(1084-A) Learning from the JUMP CP pilot data: Insights for platform development
Wednesday, May 24, 2023
13:30 - 14:30 CET
Location: Hall 3
Abstract: There is a growing interest in adopting image-based phenotypic profiling for target and drug discovery processes. Such high content approaches yield rich phenotypic data that can reveal critical holistic insights into mechanisms of candidate drug action and toxicity. Much of the growth has been driven by the use of Cell Painting, a standardized high content profiling method originally developed at the Broad Institute. The JUMP (Joint Undertaking in Morphological Profiling) Cell Painting (CP) consortium has been established to generate a large public reference Cell Painting dataset with the aim to create a new phenotypic approach to drug discovery. Here, we have focused on the preliminary JUMP CP dataset, which includes A549 and U2OS cell lines treated with chemical and genetic (CRISPR and ORF) perturbations to explore the CellProfiler output features capturing the variability in this data. We show how our web-based data analytics platform, StratoMineR, can be used to evaluate phenotypic data holistically.
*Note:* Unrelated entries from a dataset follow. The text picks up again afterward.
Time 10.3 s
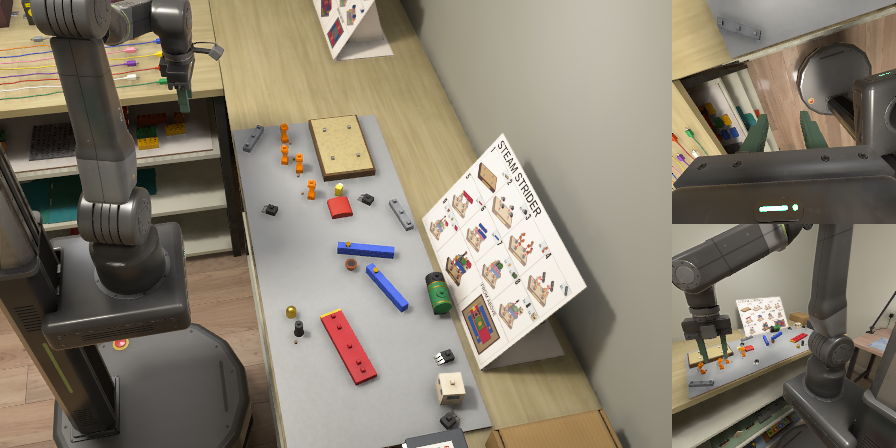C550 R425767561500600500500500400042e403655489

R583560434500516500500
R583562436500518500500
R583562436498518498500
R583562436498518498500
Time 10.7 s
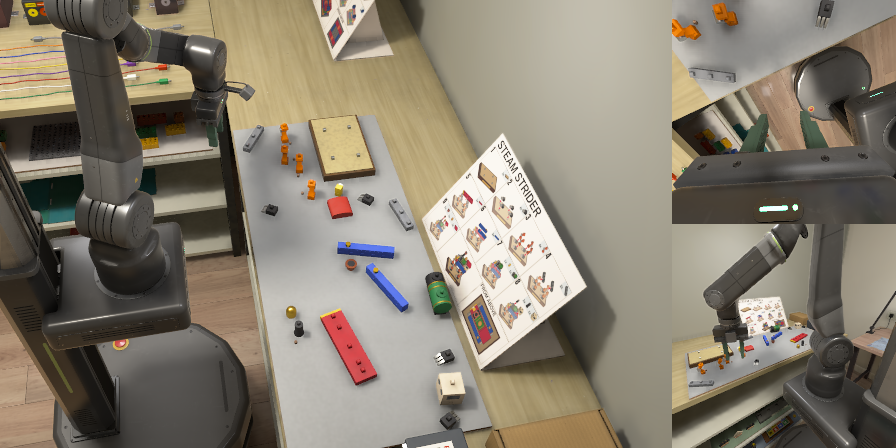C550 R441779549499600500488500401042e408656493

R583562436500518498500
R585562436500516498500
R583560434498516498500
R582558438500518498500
One of the biggest barriers to analyzing the JUMP CP data is the vast amount of features; (5792 in the pilot set). Therefore, we used Spearman's correlation to exclude highly redundant features and narrowed down the feature set to 2000. We then performed Principal Component Analysis to reduce the complexity of the data. This allowed us to extract feature loading scores which can be subsequently used for making informed decisions on prioritization to create a smaller feature set. We used this approach for our collaboration with KML Vision for users to explore within their IKOSA AI platform for morphological cell profiling. This is critical not only to reduce computational power, but also to allow a rapid overview of general phenotypic alterations.
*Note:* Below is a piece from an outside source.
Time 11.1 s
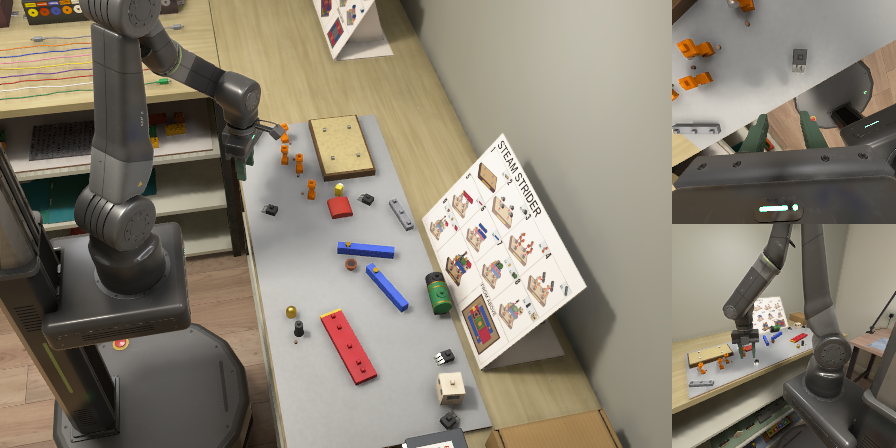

We also used the JUMP CP data to make several phenotypic comparisons between two cell lines, and tracked phenotypic drift over various time points and conditions. We examined the subset of data based on compound and CRISPR experiments, and we found more than 100 compounds and CRISPR guides that gave significant and diverse phenotypic Euclidean distance scores from the negative control based on 10 principal components. While our analyses revealed a few phenotypic similarities between compound and CRISPR treatments that share common gene targets, hierarchical and UMAP clustering showed compounds of unrelated gene targets give similar phenotypic outcomes.
Taken together, our analysis demonstrates the importance and feasibility of using a robust and iterative data analytic workflow that can yield important biological insights for further development of Cell Painting assays akin to the JUMP CP.